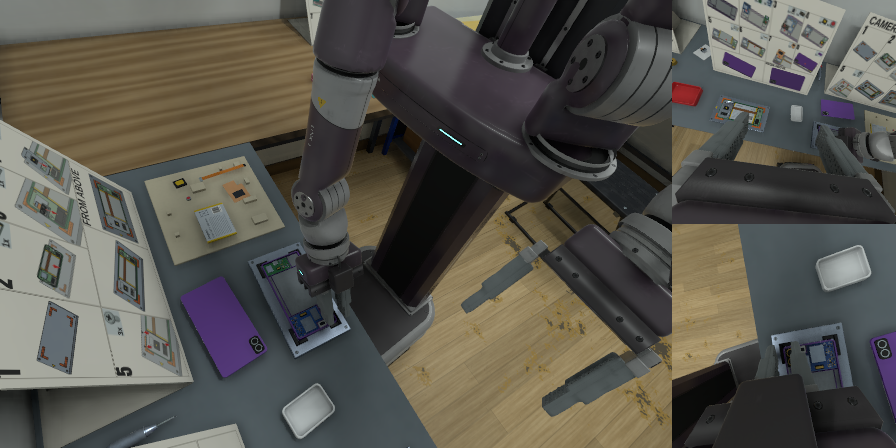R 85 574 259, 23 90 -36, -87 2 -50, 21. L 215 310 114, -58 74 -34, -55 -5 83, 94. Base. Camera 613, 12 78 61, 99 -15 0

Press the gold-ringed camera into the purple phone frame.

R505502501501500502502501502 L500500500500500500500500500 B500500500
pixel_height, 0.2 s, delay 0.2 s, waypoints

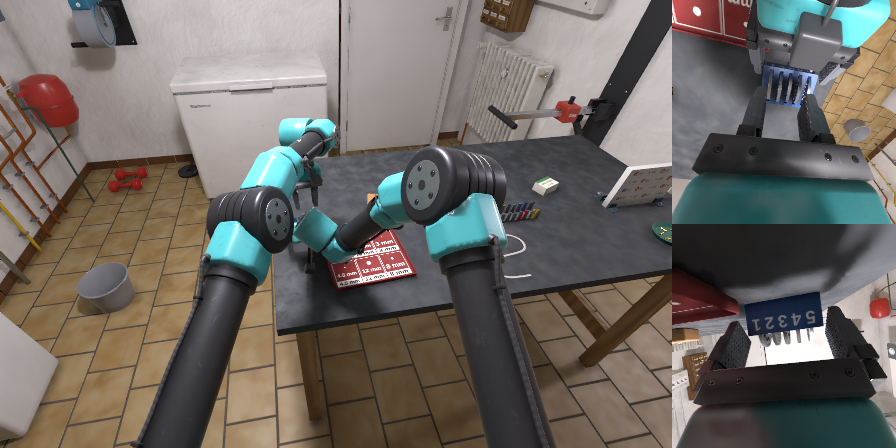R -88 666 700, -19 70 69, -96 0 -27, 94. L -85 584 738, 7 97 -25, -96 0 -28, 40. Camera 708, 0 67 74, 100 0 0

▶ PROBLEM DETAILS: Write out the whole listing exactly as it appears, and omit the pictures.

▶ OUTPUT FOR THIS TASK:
R 85 574 259, 23 90 -36, -87 2 -50, 21. L 215 310 114, -58 74 -34, -55 -5 83, 94. Base. Camera 613, 12 78 61, 99 -15 0

Press the gold-ringed camera into the purple phone frame.

R505502501501500502502501502 L500500500500500500500500500 B500500500
pixel_height, 0.2 s, delay 0.2 s, waypoints

R -88 666 700, -19 70 69, -96 0 -27, 94. L -85 584 738, 7 97 -25, -96 0 -28, 40. Camera 708, 0 67 74, 100 0 0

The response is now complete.